Timeline: Amanda Todd investigation
Amanda Todd, a bullied teen who committed suicide, is seen in these images taken from her YouTube video.
Published Friday, April 18, 2014 5:08PM EDT
The 2012 death of Amanda Todd drew international outrage over the devastating effects of cyberbullying and online exploitation after the British Columbia teen took her own life following years of verbal abuse, bullying and blackmail at the hands of online tormentors.
Here is a timeline of the police investigation into Todd’s case, and subsequent efforts to combat cyberbullying:
Sept. 7, 2012: B.C. teen Amanda Todd, 15, posts a video to Youtube in which she describes the two years of torment she endured as the target of online sexual exploitation, stalking, bullying and harassment. Using flash cards to tell her story, Todd also describes her resulting descent into depression, self-harm and a suicide attempt. The video ends with a desperate plea for help.
Oct. 10, 2012: Todd is found dead of apparent suicide in her Port Coquitlam home.
Oct. 12, 2012: RCMP launch an investigation to examine the circumstances surrounding Todd’s suicide, including the possibility that bullying played a role in the teen’s death. Her Youtube video draws millions of views in the months following her death.
Oct. 15, 2012: MPs in the House of Commons debate a motion to create a national bullying prevention strategy. Todd’s story is mentioned in the debate.
Oct. 19, 2012: Candlelight vigils are held in 40 cities around the world to honour Todd and to draw awareness to the issue of bullying.
Nov. 1, 2012: Canada’s justice and public safety ministers form a working group to address cyberbullying.

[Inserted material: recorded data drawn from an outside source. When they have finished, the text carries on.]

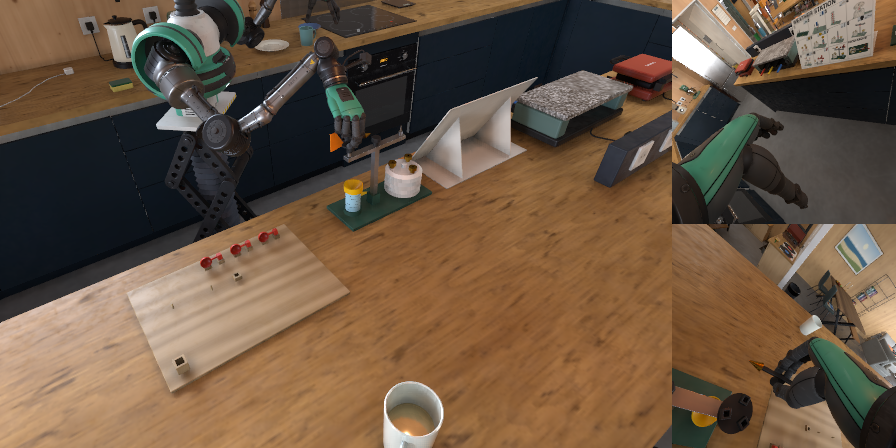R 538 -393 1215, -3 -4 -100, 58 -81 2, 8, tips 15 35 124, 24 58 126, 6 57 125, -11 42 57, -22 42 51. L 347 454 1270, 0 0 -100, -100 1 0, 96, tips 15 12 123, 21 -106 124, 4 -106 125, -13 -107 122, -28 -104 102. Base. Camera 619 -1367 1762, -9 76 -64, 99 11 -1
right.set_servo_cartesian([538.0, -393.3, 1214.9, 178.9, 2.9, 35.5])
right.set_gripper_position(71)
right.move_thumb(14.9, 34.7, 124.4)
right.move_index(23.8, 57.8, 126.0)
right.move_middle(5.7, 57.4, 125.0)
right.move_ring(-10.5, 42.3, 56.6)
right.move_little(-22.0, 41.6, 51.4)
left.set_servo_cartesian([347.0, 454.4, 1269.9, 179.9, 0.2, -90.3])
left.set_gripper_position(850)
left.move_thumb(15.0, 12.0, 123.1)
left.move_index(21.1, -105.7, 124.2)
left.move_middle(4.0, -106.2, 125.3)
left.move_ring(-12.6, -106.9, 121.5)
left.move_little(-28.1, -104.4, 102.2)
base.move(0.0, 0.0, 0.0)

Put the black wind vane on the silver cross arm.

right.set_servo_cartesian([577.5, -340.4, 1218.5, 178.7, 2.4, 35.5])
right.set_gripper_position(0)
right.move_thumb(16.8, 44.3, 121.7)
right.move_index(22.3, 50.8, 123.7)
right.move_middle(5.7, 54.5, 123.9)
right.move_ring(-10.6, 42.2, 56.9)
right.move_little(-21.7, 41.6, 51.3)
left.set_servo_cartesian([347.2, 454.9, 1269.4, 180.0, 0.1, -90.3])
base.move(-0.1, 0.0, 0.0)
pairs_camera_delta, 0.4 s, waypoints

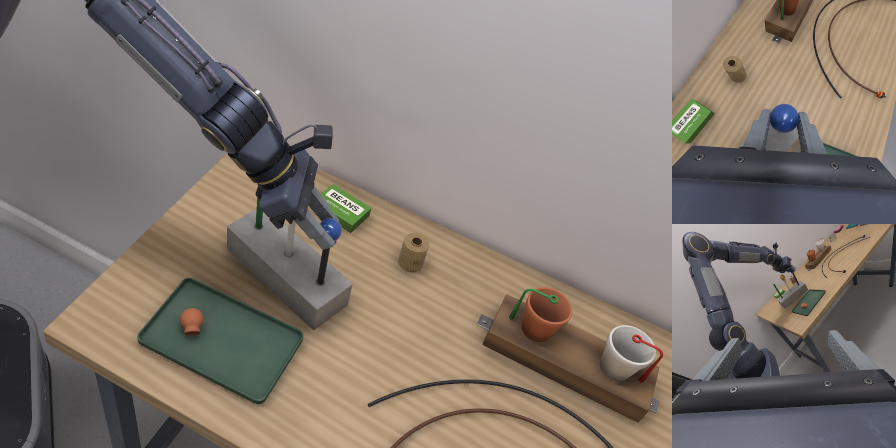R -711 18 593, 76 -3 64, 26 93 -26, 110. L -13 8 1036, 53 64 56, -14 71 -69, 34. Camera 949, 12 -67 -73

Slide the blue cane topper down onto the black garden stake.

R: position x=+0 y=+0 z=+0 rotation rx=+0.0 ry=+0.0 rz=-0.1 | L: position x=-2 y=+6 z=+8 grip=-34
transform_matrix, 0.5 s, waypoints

April 2013: In the wake of Nova Scotia teen Rehtaeh Parsons’ death, Amanda’s mother, Carol Todd, says she is stunned by how “shockingly similar” Parsons’ story of bullying and suicide is to that of her daughter’s.
April 2013: Saskatchewan passes motion urging Criminal Code changes to stop cyberbullies.
June 2012: British Columbia Premier Christy Clark announces a $2-million, 10-point strategy to address bullying in schools.
May 10, 2013: Prime Minister Stephen Harper meets with relatives of four teenage girls who died after being cyberbullied or lured online to discuss possible ways to crack down on internet tormentors. Carol Todd, who attended the roundtable, says afterward that she was “pleased with the meeting because (Harper) took the time to listen to us.”
Aug. 8, 2013: Nova Scotia passes new cyberbullying legislation, in which residents of the province can sue or seek a protection order from the courts if they or their children are being cyberbullied. Carol Todd says she is happy to see the province take steps to fight cyberbullying.
Nov. 20, 2013: The federal government tables a new cyberbullying bill that will prevent the non-consensual distribution of intimate images and will make the act a crime punishable by up to five years in jail.
April 17, 2014: RCMP confirm that a Dutch man is facing extortion and child pornography charges in connection with Todd’s online bullying case. At a news conference, Carol Todd says it is a day “that we’ve been waiting for.”